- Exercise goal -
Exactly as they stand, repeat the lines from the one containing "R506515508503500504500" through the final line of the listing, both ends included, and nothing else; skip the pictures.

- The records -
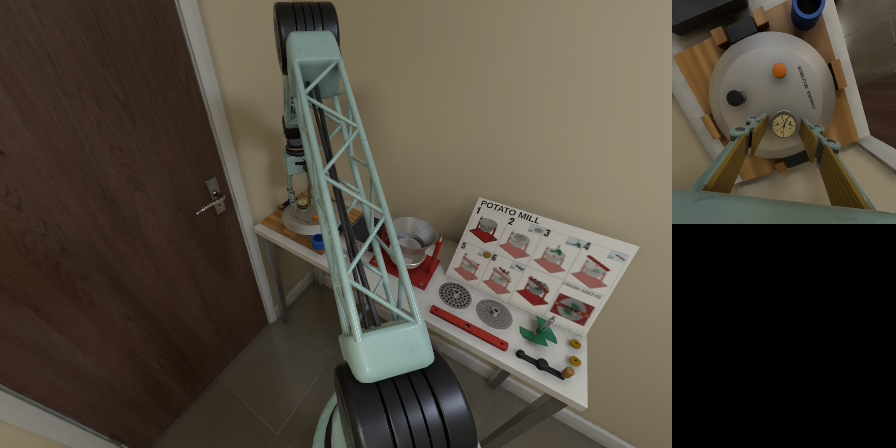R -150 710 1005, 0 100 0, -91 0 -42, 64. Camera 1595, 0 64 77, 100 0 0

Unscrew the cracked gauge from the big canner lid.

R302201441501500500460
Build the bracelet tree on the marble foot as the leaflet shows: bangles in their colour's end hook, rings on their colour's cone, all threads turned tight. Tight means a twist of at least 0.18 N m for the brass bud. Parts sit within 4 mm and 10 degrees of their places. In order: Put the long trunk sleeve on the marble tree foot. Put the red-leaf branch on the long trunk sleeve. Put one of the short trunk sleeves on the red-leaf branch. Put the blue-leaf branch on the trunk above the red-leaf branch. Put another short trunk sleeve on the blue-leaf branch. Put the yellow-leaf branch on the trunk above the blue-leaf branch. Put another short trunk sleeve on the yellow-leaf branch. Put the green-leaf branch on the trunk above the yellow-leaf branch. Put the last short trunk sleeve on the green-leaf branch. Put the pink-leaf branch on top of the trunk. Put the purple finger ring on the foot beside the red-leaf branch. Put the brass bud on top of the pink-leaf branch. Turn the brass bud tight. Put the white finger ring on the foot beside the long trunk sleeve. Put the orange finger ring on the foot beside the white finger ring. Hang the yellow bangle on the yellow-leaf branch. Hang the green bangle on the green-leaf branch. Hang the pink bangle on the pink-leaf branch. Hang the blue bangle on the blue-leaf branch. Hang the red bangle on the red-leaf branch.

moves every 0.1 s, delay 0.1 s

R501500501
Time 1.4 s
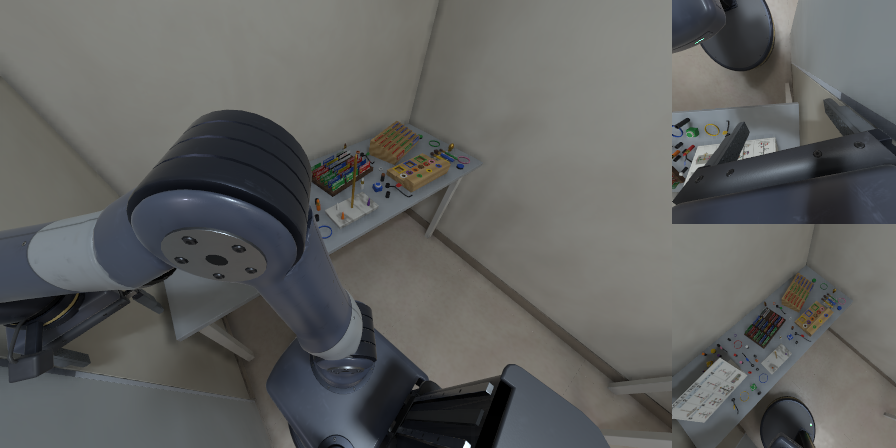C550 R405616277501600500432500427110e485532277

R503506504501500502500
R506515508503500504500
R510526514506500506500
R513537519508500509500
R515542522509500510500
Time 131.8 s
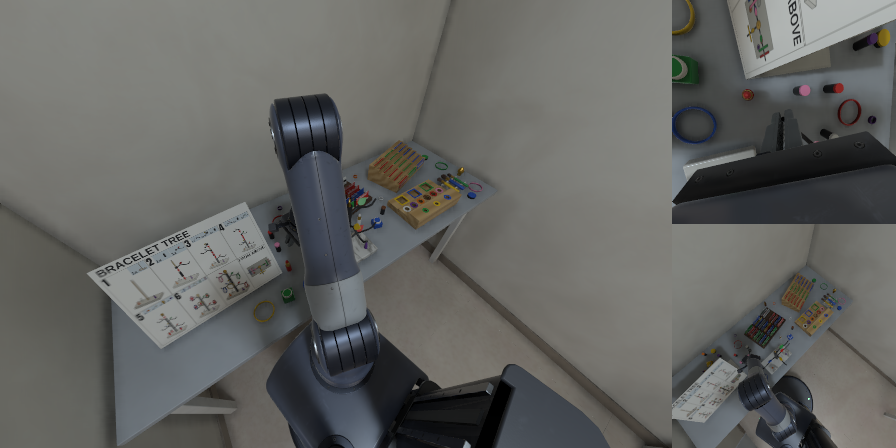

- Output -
R506515508503500504500
R510526514506500506500
R513537519508500509500
R515542522509500510500
Time 131.8 s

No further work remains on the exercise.